Protein aggregation in neurodegenerative diseases has been shown to be influenced by post-translational modifications of the aggregating proteins, for example phosphorylation of α-synuclein, huntingtin or tau, isoaspartate formation in Aβ, and acetylation of TAR DNA-binding protein-43 [1]. Still a lot must be learned about the mechanisms by which proteins associate and aggregate and what the meaning in physiology is.
For complete understanding of protein aggregation techniques that can view the process in vivo are especially useful. This still is sometimes difficult, as protein aggregates are not homogenous, often labelling molecules are necessary to observe in vivo processes and they might influence the in vivo action.
Putting together the output of all techniques so far lead to the current knowledge on protein aggregation as a process that is used in vivo and sometimes leads to disease.
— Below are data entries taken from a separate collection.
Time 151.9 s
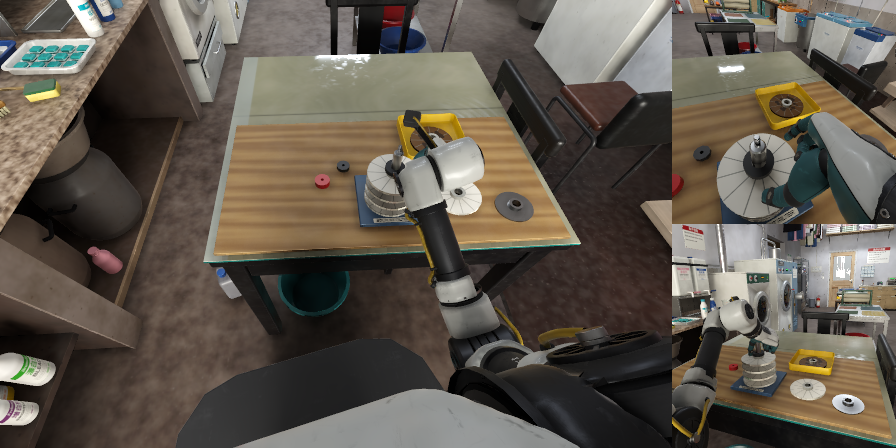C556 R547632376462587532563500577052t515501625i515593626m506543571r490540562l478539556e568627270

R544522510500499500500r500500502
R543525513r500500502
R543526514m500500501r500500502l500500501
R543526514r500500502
All further examinations can build up on the understanding that has been gained so far. High-resolution techniques are the basis of understanding the detailed structures and differences in similar but slightly different forms of amyloids.
As we cannot see directly in the molecular range there is always the difficulty that the analysis method is not affecting the result, especially in vivo. It is also a challenge to study interactions between molecular inhibitors and amyloid peptides [95]. Using a series of experimental approaches, such as X-ray diffraction, nuclear magnetic resonance, scanning probe microscopy, and electron microscopy has shown progress and might also be developed further in the future.
There is a long list of biochemical and molecular biological methods to analyse protein aggregates. Depending on the question that one wants to answer different methods must be used and should be combined in an intelligent way.
Protein aggregates are a heterologous group of interacting peptide or protein subunits that can be unspecifically bound together or highly ordered. They are not fixed but can reassemble from monomers to oligomers and higher aggregates. They also interact with other components like membranes of the cell. They occur in different forms in vivo in healthy organisms and in diseases and in vitro.
For amyloids that were first found in connection with diseases like prion diseases or Alzheimer, meanwhile different function like storage and virulence were postulated. These functions of amyloid include also structure and protection, epigenetic inheritance and memory has been described for prions in mammals and yeast [96].
On the structural basis, many details have been analysed by now. Most important is the cross-β fold that occurs in different variations. This structure grows by recruitment of the corresponding amyloid protein. Knowledge of the structure facilitates understanding of function. In amyloids the repetitiveness can explain an activity that could not be executed by a monomer.
Structural aggregates like shells of viruses, microtubules, collagen, muscles and tendons are long known. For amyloids functions are meanwhile recognized and the investigation of these protein aggregates is a broad field of research now. Combining the knowledge of old methods and newly established techniques will lead to further advancement in understanding proteins.
I thank Rudi Glockshuber and Jeremias Kaegi for help with the enumeration of analytical methods and fruitful discussions and the latter additionally especially for his helpful books and proof-reading and correction of part of the manuscript.